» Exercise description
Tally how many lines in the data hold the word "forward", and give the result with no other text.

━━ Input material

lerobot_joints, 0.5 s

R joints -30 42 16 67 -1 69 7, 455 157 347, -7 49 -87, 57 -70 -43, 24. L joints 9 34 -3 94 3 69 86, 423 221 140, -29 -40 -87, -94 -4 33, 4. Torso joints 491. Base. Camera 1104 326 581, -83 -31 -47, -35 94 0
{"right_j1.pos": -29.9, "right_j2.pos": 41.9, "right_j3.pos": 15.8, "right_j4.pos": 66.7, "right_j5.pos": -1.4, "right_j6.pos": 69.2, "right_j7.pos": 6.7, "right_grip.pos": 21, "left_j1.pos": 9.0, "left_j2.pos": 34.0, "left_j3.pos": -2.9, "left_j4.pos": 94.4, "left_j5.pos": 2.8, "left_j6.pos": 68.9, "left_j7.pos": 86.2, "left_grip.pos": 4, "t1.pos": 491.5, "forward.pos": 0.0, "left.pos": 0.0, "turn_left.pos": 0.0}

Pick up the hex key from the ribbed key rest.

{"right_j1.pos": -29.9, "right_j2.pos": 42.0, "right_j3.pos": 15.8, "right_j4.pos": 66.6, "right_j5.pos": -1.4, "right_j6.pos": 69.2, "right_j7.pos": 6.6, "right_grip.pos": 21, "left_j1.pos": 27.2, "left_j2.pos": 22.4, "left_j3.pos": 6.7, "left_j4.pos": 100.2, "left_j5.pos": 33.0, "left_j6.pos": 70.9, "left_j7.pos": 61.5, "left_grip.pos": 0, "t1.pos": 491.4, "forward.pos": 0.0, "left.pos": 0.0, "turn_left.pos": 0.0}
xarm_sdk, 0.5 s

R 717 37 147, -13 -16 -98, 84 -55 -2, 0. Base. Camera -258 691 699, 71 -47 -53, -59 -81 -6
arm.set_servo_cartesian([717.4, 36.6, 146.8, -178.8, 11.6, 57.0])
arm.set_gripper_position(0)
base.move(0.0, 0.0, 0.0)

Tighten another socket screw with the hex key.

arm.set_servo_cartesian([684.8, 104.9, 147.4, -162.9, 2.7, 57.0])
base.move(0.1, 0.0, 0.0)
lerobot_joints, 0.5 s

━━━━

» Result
2